7.13 F: secuenciación de ADN basada en Sanger Dideoxynucleotides

la secuenciación de Sanger, también conocida como secuenciación de terminación de cadena, se refiere a un método de secuenciación de ADN desarrollado por Frederick Sanger en 1977. Este método se basa en la amplificación del fragmento de ADN a secuenciar por la ADN polimerasa y la incorporación de nucleótidos modificados, específicamente, dideoxinucleótidos (ddNTPs).,

el método clásico de terminación de cadena requiere una plantilla de ADN monocatenario, una imprimación de ADN, una polimerasa de ADN, desoxinucleotidetrifosfatos normales (dNTPs) y nucleótidos modificados (dideoxintps) que terminan el alargamiento de la cadena de ADN. Estos nucleótidos terminales de cadena carecen de un grupo 3 ‘ – OH requerido para la formación de un enlace fosfodiéster entre dos nucleótidos, causando que la ADN polimerasa cese la extensión del ADN cuando se incorpora un ddNTP. Los ddNTPs pueden marcarse de forma radiactiva o fluorescente para su detección en máquinas de secuenciación automatizada.,La muestra de ADN se divide en cuatro reacciones de secuenciación separadas, que contienen los cuatro de los desoxinucleótidos estándar (dATP, dGTP, dCTP y dTTP) y la polimerasa de ADN. A cada reacción se añade solo uno de los cuatro dideoxinucleótidos (ddATP, ddGTP, ddCTP o ddTTP). Después de rondas de extensión de ADN de plantilla de la imprimación Unida, los fragmentos de ADN resultantes se desnaturalizan con calor y se separan por tamaño utilizando electroforesis en gel. Esto se realiza con frecuencia utilizando un gel de poliacrilamida-urea desnaturalizante con cada una de las cuatro reacciones se ejecutan en uno de los cuatro carriles individuales (carriles A, T, G, C)., Las bandas de ADN pueden ser visualizadas por autorradiografía o luz UV y la secuencia de ADN puede ser leída directamente de la película de rayos X o imagen de gel.

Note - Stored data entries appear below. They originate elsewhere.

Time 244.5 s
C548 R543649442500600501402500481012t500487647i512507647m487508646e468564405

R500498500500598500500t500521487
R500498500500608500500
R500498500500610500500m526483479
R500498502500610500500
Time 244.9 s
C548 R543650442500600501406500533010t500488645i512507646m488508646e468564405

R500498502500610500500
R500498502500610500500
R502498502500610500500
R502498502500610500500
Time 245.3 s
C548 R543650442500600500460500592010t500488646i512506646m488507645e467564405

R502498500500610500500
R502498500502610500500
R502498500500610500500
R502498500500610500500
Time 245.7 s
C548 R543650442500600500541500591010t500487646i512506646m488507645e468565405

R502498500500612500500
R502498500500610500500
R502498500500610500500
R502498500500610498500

Las variaciones técnicas de la secuencia de terminación de cadena incluyen el etiquetado con nucleótidos que contienen fósforo radiactivo para el radiomarcaje, o el uso de una imprimación etiquetada en el extremo 5′ con un tinte fluorescente. La secuenciación de Dye-primer facilita la lectura en un sistema óptico para un análisis y una automatización más rápidos y económicos. El desarrollo posterior por Leroy Hood y sus compañeros de trabajo de ddNTPs y cebadores Etiquetados fluorescentemente sentó las bases para la secuenciación automatizada de ADN de alto rendimiento. Los métodos de terminación en cadena han simplificado enormemente la secuenciación del ADN., Más recientemente, se ha desarrollado la secuenciación de dye-terminator. La secuenciación Dye-terminator utiliza el etiquetado del terminador de cadena ddNTPs, que permite la secuenciación en una sola reacción, en lugar de cuatro reacciones como en el método labelled-primer. En la secuenciación de terminadores de tinte, cada uno de los cuatro terminadores de cadena de dideoxinucleótidos está etiquetado con tintes fluorescentes, cada uno de los cuales emite luz a diferentes longitudes de onda.,

Los instrumentos automatizados de secuenciación de ADN (secuenciadores de ADN) pueden secuenciar hasta 384 muestras de ADN en un solo lote (corrida) en hasta 24 Corridas al día., Los secuenciadores de ADN llevan a cabo electroforesis capilar para la separación de tamaños, la detección y el registro de fluorescencia de tinte, y la salida de datos como cromatogramas de trazas de pico fluorescente. La automatización ha llevado a la secuenciación de genomas enteros.